As of February 29, 2016 and May 31, 2015, secured notes payable include $2,313 million and $1,911 million, respectively, in debt outstanding to Farmer Mac under a note purchase agreement totaling $4,500 million. Under the terms of the note purchase agreement, we can borrow up to $4,500 million at any time through January 11, 2020, and thereafter automatically extend the agreement on each anniversary date of the closing for an additional year, unless prior to any such anniversary date, Farmer Mac provides CFC with a notice that the draw period would not be extended beyond the remaining term. During the nine months ended February 29, 2016, we borrowed a total of $430 million under the note purchase agreement with Farmer Mac. The agreement with Farmer Mac is a revolving credit facility that allows us to borrow, repay and re-borrow funds at any time through maturity or from time to time as market conditions permit, provided that the principal amount at any time outstanding is not more than the total available under the agreement.

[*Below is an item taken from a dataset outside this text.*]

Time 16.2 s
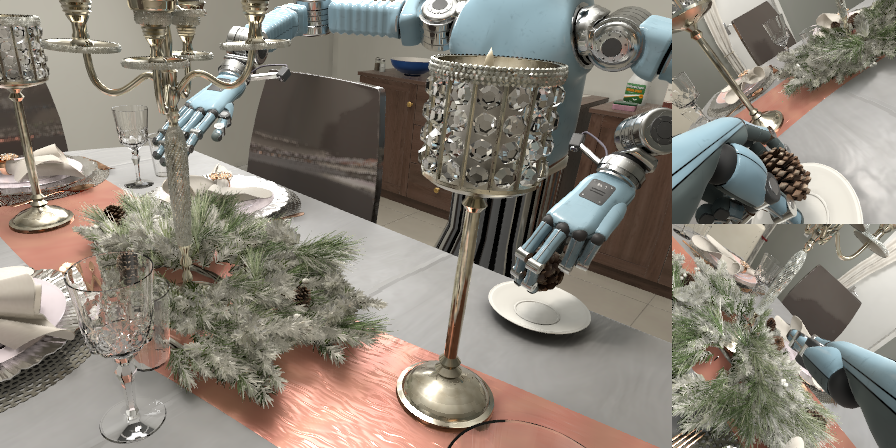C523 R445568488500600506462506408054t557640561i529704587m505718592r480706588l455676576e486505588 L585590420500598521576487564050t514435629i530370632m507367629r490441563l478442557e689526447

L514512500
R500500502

On July 31, 2015, we entered into a new revolving note purchase agreement with Farmer Mac totaling $300 million. Under the terms of the new agreement, we can borrow up to $300 million at any time through July 31, 2018. This agreement with Farmer Mac is a revolving credit facility that allows us to borrow, repay and re-borrow funds at any time through maturity or from time to time, provided that the principal amount at any time outstanding is not more than the total available under the agreement.

We are required to pledge eligible distribution system or power supply system loans as collateral in an amount at least equal to the total principal amount of notes outstanding under the Farmer Mac agreements. See “Note 3—Loans and Commitments” for additional information on the collateral pledged to secure notes payable under these programs.

As of February 29, 2016 and May 31, 2015, we were in compliance with all covenants and conditions under our senior debt indentures.